红艳道:“说出去谁信?工作那么多年,在某著名高大上的工作单位,就存那么点儿。”

倪俊打了个滚,脚朝天:“就这大本事,知足。”

红艳揶揄:“这辈子你是不是什么都不想了?就想着生个孩子,然后,继承你们家破房子。”

“说对了,挺好。”

“回答问题!”

“你先告诉我你想听什么。”

“我想听你一把掏,我什么都不用管,能行吗?”

“别说没用的,直接说目的。”

“那如果遇到这样的事,我只有两条路,一条是找你爸妈借钱。”红艳说。倪俊立刻道:“那估计行不通。”红艳翻了他一眼:“第二条,卖房子。”

倪俊倒抽一口气:“砸锅卖铁啊。”

红艳说:“不然怎么办?”

倪俊只能幽默化解:“我卖肾。”

红艳不理他,说自己的:“所以,保险多么必要,在家庭重大风险面前,人是多么脆弱,保险就是帮你兜底。”

倪俊道:“直接说让我买保险不就得了。”

“我没说,我只是告诉你这个风险。”红艳嘴硬。

倪俊哼了一声:“在你们这些人眼里,放个屁都是有风险的,喝凉水噎死保不保,吃干饭撑死保不保,生死有命,富贵在天!真要像妈买的保险那样,得两次不重样的大病才能赔付,有意思吗?”
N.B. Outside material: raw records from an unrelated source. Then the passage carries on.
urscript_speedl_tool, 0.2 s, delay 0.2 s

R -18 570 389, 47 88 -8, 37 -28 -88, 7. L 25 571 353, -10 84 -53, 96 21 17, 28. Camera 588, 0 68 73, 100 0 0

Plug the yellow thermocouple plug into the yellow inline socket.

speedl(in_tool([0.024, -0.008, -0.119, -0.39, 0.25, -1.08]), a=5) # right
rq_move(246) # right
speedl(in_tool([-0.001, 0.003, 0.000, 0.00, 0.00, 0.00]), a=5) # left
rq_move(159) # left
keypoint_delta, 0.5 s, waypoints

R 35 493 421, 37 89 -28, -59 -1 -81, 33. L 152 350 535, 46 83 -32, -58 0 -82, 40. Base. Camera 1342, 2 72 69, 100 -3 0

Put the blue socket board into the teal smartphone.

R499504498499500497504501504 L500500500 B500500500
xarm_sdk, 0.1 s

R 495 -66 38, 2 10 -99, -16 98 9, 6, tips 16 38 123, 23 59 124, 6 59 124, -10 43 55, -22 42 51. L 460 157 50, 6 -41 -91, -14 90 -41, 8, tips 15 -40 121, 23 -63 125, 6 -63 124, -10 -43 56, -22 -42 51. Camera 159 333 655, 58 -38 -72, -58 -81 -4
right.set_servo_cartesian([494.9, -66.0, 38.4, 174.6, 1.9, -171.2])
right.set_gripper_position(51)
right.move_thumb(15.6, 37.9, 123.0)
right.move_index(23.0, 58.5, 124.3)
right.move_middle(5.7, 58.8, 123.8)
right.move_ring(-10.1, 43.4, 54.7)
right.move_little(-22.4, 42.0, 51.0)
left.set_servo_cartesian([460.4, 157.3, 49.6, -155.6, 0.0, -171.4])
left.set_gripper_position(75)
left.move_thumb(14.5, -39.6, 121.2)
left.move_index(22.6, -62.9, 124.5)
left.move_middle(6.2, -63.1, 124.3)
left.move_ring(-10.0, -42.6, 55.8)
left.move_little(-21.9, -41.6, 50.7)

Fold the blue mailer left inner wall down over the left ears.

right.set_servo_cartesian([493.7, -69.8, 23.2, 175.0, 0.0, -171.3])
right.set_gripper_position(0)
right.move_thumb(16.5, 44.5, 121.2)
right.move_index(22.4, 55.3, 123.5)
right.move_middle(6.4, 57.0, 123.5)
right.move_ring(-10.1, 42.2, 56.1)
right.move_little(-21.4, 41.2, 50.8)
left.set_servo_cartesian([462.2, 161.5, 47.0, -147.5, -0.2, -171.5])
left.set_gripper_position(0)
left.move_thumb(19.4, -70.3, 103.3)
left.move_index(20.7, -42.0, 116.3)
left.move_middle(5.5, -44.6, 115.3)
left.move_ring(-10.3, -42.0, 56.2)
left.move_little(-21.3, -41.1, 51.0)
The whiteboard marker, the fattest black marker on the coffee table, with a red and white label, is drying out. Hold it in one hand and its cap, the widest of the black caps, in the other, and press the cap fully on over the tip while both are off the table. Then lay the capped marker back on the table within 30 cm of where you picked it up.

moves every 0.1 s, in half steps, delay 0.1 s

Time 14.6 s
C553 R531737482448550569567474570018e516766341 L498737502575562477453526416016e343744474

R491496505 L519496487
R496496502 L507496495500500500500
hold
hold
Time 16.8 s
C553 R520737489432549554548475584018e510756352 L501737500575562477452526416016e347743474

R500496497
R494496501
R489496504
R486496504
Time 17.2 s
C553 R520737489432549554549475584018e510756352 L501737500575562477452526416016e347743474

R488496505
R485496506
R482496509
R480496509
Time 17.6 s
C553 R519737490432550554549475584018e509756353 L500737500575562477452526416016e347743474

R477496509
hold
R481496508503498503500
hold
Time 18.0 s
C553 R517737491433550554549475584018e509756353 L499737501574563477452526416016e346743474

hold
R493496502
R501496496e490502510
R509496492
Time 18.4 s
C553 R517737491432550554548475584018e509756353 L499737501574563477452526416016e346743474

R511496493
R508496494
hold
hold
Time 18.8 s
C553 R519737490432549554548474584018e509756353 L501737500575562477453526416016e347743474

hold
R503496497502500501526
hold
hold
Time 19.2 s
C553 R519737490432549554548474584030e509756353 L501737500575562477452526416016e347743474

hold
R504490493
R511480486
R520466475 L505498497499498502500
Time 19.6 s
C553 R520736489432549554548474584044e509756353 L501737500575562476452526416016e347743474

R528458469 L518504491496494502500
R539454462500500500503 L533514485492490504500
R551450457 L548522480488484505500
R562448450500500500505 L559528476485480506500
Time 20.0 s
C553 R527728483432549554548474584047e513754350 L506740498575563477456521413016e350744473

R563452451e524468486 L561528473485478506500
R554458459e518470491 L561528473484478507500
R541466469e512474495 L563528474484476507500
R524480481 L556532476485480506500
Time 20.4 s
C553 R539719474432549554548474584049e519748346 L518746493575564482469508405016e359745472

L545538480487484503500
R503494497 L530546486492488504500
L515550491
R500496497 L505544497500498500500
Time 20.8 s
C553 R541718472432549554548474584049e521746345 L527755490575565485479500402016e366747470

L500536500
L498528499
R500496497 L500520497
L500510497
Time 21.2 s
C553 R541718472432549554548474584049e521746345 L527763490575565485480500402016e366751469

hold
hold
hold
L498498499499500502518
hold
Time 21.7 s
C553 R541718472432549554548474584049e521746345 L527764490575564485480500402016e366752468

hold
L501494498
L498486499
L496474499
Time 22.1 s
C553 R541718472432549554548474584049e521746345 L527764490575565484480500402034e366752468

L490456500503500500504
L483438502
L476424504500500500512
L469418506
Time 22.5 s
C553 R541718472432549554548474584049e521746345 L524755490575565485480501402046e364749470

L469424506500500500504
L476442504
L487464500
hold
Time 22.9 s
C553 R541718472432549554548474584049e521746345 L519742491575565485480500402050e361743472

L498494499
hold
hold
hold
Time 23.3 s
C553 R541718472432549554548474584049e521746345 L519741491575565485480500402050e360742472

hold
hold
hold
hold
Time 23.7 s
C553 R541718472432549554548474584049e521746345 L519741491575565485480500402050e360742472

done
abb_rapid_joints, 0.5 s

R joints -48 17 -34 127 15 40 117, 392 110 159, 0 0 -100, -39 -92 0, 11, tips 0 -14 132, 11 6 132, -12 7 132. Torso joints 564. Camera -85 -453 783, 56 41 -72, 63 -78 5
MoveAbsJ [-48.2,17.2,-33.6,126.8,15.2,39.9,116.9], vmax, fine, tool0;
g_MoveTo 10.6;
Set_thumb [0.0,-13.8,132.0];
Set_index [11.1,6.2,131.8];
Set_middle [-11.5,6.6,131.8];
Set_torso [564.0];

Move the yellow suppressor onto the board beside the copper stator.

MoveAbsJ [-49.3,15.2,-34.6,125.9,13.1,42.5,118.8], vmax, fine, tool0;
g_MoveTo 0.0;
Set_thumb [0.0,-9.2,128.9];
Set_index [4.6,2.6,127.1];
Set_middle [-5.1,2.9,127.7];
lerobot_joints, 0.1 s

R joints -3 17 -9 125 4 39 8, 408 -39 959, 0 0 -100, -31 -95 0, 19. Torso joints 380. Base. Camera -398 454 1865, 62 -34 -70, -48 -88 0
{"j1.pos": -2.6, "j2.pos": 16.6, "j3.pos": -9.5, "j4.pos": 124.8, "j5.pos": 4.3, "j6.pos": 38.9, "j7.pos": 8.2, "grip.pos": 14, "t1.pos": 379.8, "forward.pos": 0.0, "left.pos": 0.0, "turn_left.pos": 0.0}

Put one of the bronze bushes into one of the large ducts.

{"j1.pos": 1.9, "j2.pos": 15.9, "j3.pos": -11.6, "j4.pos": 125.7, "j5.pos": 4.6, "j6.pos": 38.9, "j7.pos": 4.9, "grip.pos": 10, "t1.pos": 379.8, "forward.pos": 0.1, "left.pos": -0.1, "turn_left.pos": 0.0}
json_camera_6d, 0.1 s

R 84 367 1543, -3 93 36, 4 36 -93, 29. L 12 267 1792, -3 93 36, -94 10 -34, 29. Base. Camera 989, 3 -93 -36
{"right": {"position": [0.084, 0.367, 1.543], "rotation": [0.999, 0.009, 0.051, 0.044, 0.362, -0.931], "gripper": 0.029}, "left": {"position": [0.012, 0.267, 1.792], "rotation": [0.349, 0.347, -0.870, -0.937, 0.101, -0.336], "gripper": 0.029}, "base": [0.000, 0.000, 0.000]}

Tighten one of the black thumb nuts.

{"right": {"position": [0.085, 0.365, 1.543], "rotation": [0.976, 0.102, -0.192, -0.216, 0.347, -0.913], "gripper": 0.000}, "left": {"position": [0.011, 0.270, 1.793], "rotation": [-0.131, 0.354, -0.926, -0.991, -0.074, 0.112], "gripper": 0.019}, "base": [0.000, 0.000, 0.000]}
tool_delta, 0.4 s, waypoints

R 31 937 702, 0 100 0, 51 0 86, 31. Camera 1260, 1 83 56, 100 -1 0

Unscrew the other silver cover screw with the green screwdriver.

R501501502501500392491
“强词夺理!妈那是为你着想!”红艳拿着枕头朝倪俊扑过去。

无论谁怎么劝,红艳这个职是辞定了,而且她辞得意气风发,特别光荣,她觉得自己的中年危机都快被辞职治好了,因为接下来,她就要向着为千万家庭和个人设计保障,同时自己也顺带实现人生理想的目标奋进。红艳进了某著名保险公司,跟郝不是一个公司。她现在和郝,是竞争对手,同学群里,两个人明里暗里较着劲儿。

郝下手早,不少同学都是他的客户。这块蛋糕,刘红艳晚来了一步。不过,红艳从郝身上倒是学了一招,叫环环相扣法。类似于直销,发展下线。一个同学买了,再请这个同学给推荐他周围的人,如果推荐成功,就给这同学提成。只不过,经过郝地毯式轰炸,红艳再去,已颗粒无收。红艳想,行,反正现在是学徒期,先练练手再说。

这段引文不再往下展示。